Perilaku soliter akan mengantarkan hasil belajar maksimal. Implementasinya

membutuhkan pemahaman tentang perubahan strategi pembelajaran dari

paradigma teaching menjadi learning, dengan merujuk pada indikator learning how to

know, learning how to do,learning how to be dan learning how to live together. Jika indikator

ini terpenuhi, maka akan dapat menjawab pertanyaan how to becoming learner (Andrias

Harefa, 2000). Untuk keberhasilan pelaksanaan konsep ini perlu diciptakan iklim pembelajaran yang mengikuti perkembangan berpola: (1) dari belajar yang terfokus penguasaan pengetahuan ke belajar holistik; (2) dari citra hubungan pendidik-peserta didik yang bersifat konfrontatif ke citra hubungan kemitraan; dan (3) dari citra hubungan antar komponen pendidikan yang terisolasi ke penampilan harmonisasi dalam tim kerja.

Tahapan tersebut menjadi pijakan awal strategi pembelajaran yang dirumuskan oleh pendidik sebelum secara aktif proses pembelajaran dilakukan. Menciptakan tampilan seperti itu tanpa ada kesiapan perencanaan yang diikuti dengan latihan dan pembiasaan terasa agak menyulitkan. Dibutuhkan apresiasi terhadap konsep-konsep pembelajaran dengan maksud akan dapat membantu dalam merumuskan teknik-teknik interaksi edukatif yang mampu menumbuhkan motivasi belajar, sehingga penguasaan materi dapat ditingkatkan. Kemampuan

pendidik –sebagai wujud berperilaku soliter- ditantang untuk menciptakan proses

pembelajaran yang lebih efektif, efisien, mempunyai daya tarik serta lebih demokratis yang berpeluang besar meningkatkan prestasi belajar.

Konsep pembelajaran paradigma Quantum Teaching, merupakan salah satu

alternatif pendekatan menuju terwujudnya peningkatan kualitas hasil belajar.
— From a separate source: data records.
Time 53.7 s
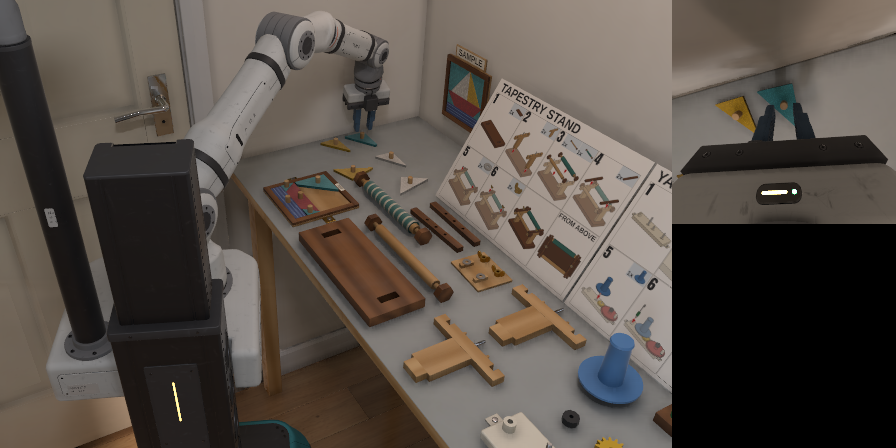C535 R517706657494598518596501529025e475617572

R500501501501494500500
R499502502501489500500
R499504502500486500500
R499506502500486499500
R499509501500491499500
Secara

teknis strategi model pembelajaran Quantum Teaching meliputi: (1) Segalanya

berbicara, segalanya bertujuan, peran pengalaman sebelum pemberian nama, akui setiap usaha, jika layak dipelajari maka layak pula dirayakan; (2) Membawa dunia mereka ke dunia kita dan mengantarkan dunia kita ke dunia mereka; (3) Menggunakan kerangka pembelajaran yang dikenal sebagai TANDUR, yaitu Tumbuhkan, Alami, Namai, Demonstrasikan, Ulangi dan Rayakan (Lihat Bobbi DePorter, 2005).
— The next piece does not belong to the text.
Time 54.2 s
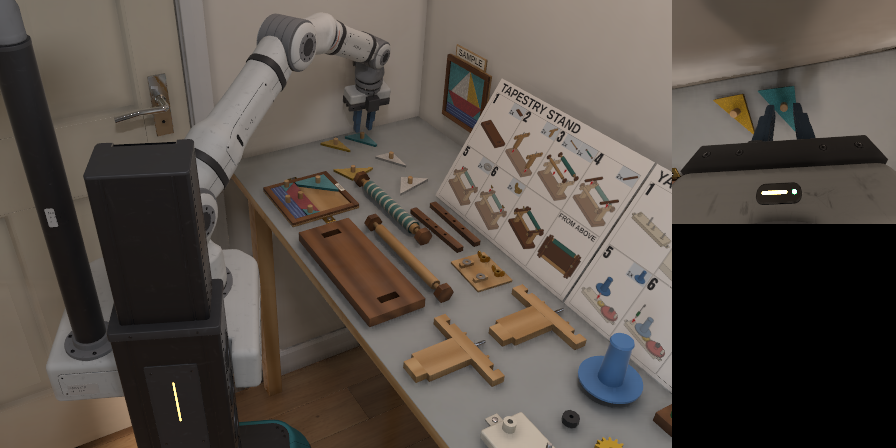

Jika desain pembelajaran telah ditemukan sesuai dengan karakter materi pembelajaran dan pada kenyataannya dapat menaikkan prestasi belajar, itu berarti perilaku soliter pendidik yang senantiasa melakukan pengembaraan untuk menemukan teknik-teknik baru dalam proses pembelajaran menjadi sebuah keharusan agar kompetensi belajar dapat terwujud dengan kualitas hasil sesuai yang diharapkan.

Pada akhirnya, untuk memenuhi harapan seperti itu pendidik perlu memenuhi beberapa persyaratan, antara lain: (1) menguasai karakter disiplin ilmu; (2) memahami pola berpikir peserta didik; (3) menguasai pendekatan dan metode pembelajaran

partisipatory; (4) menguasai teknik-teknik pengembangan materi; dan (5) menguasai teknik-teknik uji pembelajaran. Jika persyaratan ini terpenuhi diikuti kemauan kuat mengujicobakan, beban berat menghadapi Ujian Nasional 2006 dapat terkurangi.